QR factorization of ill-conditioned tall-and-skinny matrices on distributed-memory systems
Nenad Mijić, Abhiram Kaushik, Davor Davidović
TL;DR
This work tackles QR factorization for extremely ill-conditioned tall-and-skinny matrices on distributed-memory and multi-GPU systems. It introduces Modified CholeskyQR2 with Gram-Schmidt (mCQR2GS), a distributed algorithm that interleaves CholeskyQR steps with Gram-Schmidt re-orthogonalisation to achieve $O(u)$-level orthogonality even for matrices with $ ext{cond}(A)$ up to approximately $10^{16}$. The approach builds on CholeskyQR2 and Shifted CholeskyQR3, adding a robust panel-based strategy that reduces communication and improves stability, outperforming ScaLAPACK by up to 6x on CPUs and 80x on GPUs in weak scaling. The paper provides a detailed scalability analysis, discusses the trade-offs of panel width and paneling strategies, and outlines future enhancements (look-ahead, adaptive paneling, shifting) with public code availability on GitHub and Zenodo.
Abstract
In this paper we present a novel algorithm developed for computing the QR factorisation of extremely ill-conditioned tall-and-skinny matrices on distributed memory systems.
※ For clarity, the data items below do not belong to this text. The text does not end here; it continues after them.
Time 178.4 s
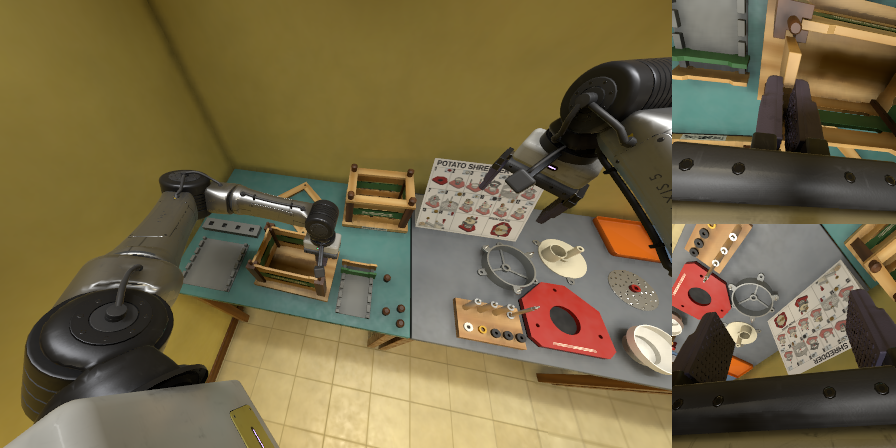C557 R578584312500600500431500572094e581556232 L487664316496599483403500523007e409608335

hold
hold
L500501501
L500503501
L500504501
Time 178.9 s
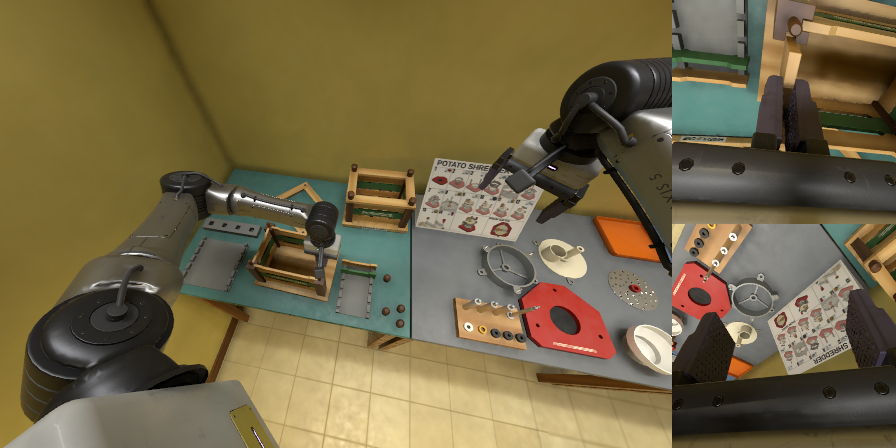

The algorithm is based on the communication-avoiding CholeskyQR2 algorithm and its block Gram-Schmidt variant. The latter improves the numerical stability of the CholeskyQR2 algorithm and significantly reduces the loss of orthogonality even for matrices with condition numbers up to $10^{15}$. Currently, there is no distributed GPU version of this algorithm available in the literature which prevents the application of this method to very large matrices. In our work we provide a distributed implementation of this algorithm and also introduce a modified version that improves the performance, especially in the case of extremely ill-conditioned matrices. The main innovation of our approach lies in the interleaving of the CholeskyQR steps with the Gram-Schmidt orthogonalisation, which ensures that update steps are performed with fully orthogonalised panels. The obtained orthogonality and numerical stability of our modified algorithm is equivalent to CholeskyQR2 with Gram-Schmidt and other state-of-the-art methods. Weak scaling tests performed with our test matrices show significant performance improvements. In particular, our algorithm outperforms state-of-the-art Householder-based QR factorisation algorithms available in ScaLAPACK by a factor of $6$ on CPU-only systems and up to $80\times$ on GPU-based systems with distributed memory.